TOWARDS A SINGLE, PLANET-WIDE, SCALE-INDEPENDENT, MULTIDIMENSIONAL GEOLOGICAL MAP

Classical "hard copy" geological maps have always been 4-dimensional to the expert eye. The shapes of bedding traces, rules of "veeing," and standard topographic surface patterns subconsciously convey the 3-dimensional form of strata and structures even where there are no isopachs or structure contours. Stratigraphic superposition, contact offsets, and cross-cutting relationships reveal the dimension of time. Despite its intellectual and artistic appeal, however, the traditional geological map suffers from limitations, both theoretical and practical. Except for insets, the scale is uniform across a map even though the density of controlling data may vary locally by orders of magnitude. Cross-section balancing constraints are not generally applied to the map plane. The current topographic surface is often an inappropriate reference base; paleogeology needs to be projected onto paleogeography! It can be difficult to subject a tectonic model to hypothesis testing due to the disconnect between a map and the supporting field and laboratory data. Even closely related topics, such as structure and metamorphism, are frequently presented on separate maps. Finally, hard-copy maps are, by definition, dated.

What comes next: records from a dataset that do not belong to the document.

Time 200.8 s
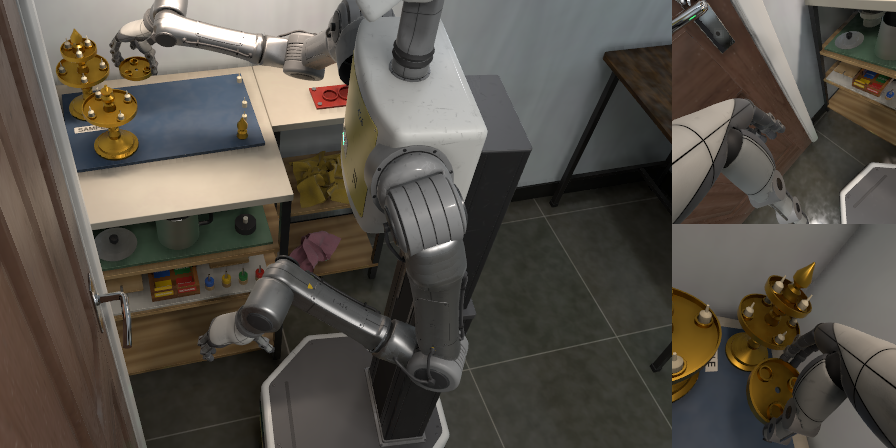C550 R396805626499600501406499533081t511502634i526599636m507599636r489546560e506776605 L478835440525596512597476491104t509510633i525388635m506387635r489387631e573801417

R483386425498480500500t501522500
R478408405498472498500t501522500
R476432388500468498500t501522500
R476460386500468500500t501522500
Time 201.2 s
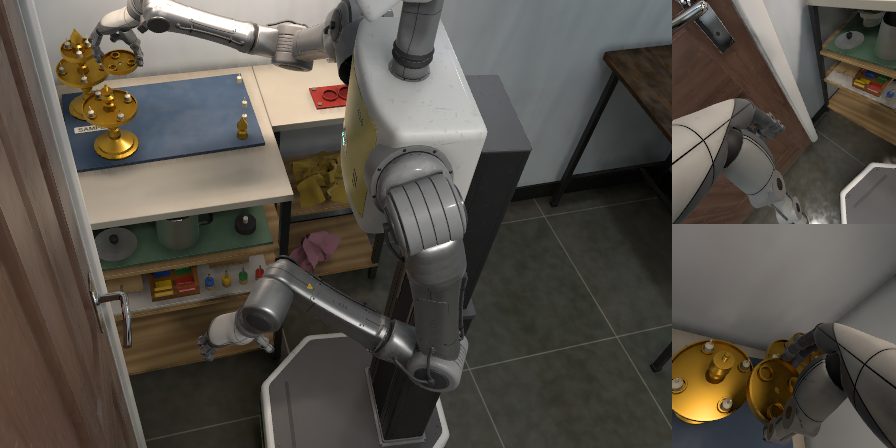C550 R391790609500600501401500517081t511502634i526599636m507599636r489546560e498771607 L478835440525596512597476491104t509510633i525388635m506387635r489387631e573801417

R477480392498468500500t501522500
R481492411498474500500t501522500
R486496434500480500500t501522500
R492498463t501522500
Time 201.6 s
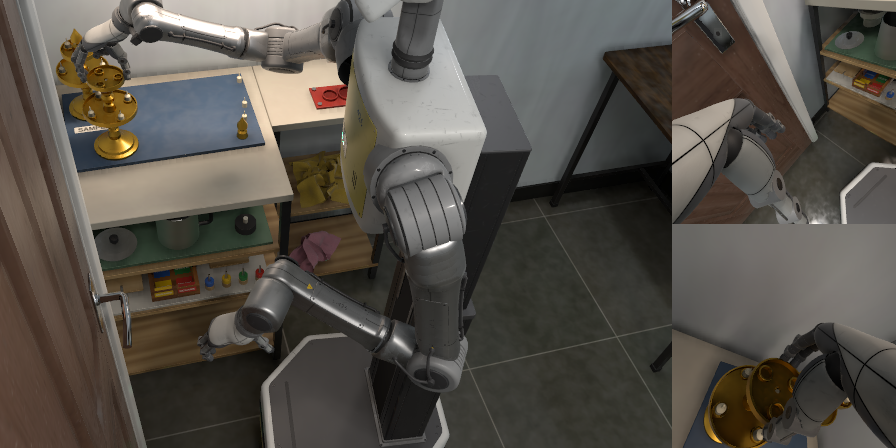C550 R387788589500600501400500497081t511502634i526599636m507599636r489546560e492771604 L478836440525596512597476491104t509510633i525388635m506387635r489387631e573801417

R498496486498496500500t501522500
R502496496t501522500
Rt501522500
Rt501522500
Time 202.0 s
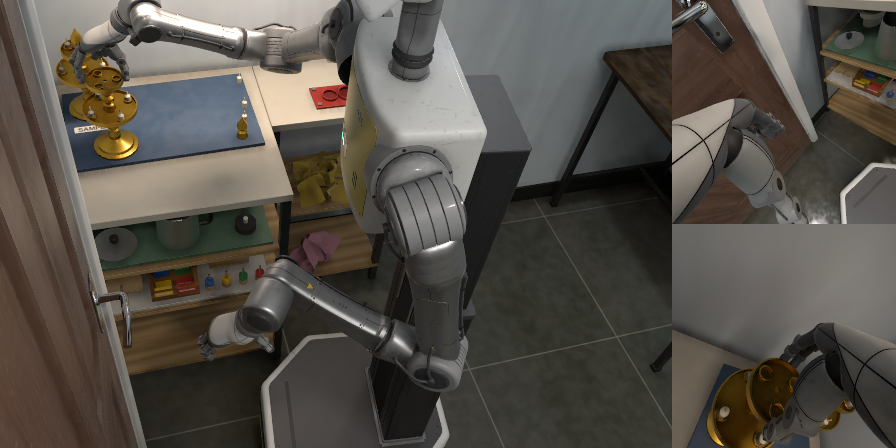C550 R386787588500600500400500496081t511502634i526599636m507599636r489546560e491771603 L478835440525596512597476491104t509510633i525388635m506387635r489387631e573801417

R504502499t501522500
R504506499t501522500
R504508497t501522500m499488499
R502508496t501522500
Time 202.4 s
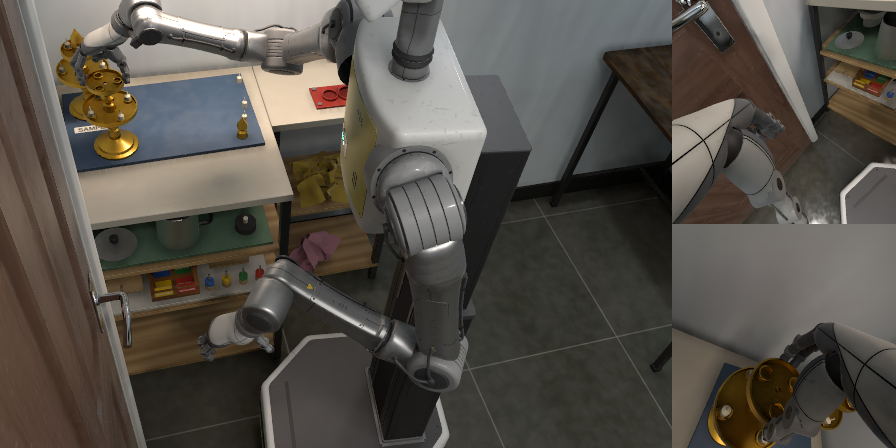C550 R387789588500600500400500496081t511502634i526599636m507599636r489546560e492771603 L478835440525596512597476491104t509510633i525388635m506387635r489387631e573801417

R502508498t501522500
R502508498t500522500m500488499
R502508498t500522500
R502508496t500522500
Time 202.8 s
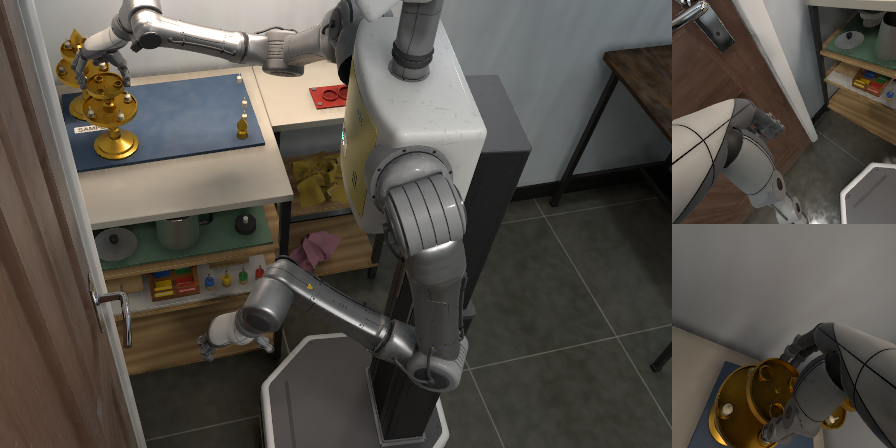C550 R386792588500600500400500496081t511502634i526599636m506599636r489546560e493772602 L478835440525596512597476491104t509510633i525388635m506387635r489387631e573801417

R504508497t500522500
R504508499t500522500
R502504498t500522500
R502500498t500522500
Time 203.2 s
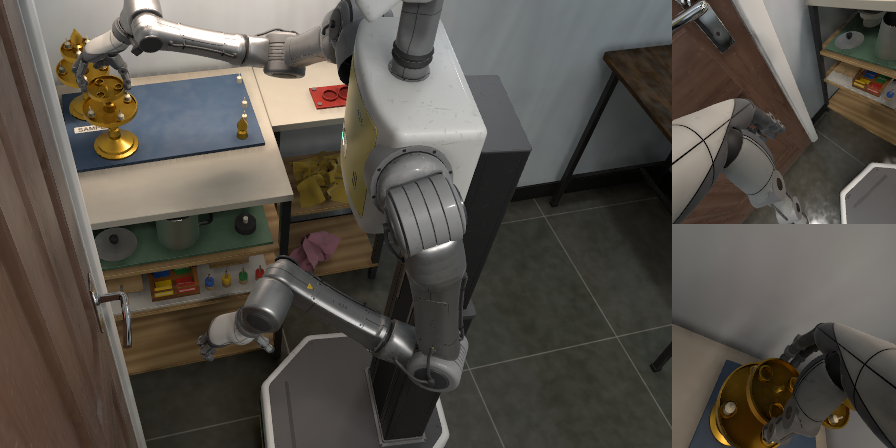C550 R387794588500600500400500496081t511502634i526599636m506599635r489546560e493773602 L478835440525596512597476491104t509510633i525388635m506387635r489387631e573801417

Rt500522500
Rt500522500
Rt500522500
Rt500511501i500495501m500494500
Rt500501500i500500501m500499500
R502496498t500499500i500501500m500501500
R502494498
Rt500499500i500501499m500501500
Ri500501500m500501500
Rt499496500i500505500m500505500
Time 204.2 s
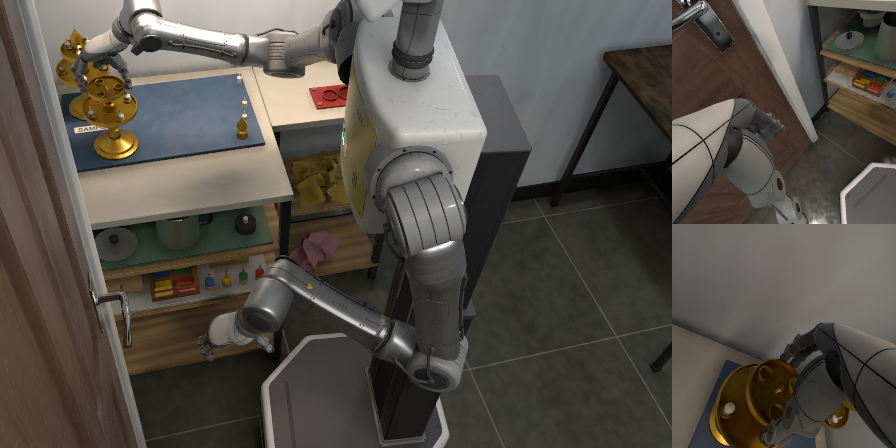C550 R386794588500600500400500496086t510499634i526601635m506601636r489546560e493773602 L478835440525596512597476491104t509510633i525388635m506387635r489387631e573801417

Key features of interactive 4D digital maps include scale zooming, data draping, data merging, layering, transparency, linking of map data to external sources, real-time monitoring and updating, and wiki-style authoring. Since 2005, a new revolution is in progress with the development of Google Earth™ and similar internet-based digital map tools. It is now possible to visualize a single, highly layered, multi-dimensional, deeply zoomable, geological map of the Earth.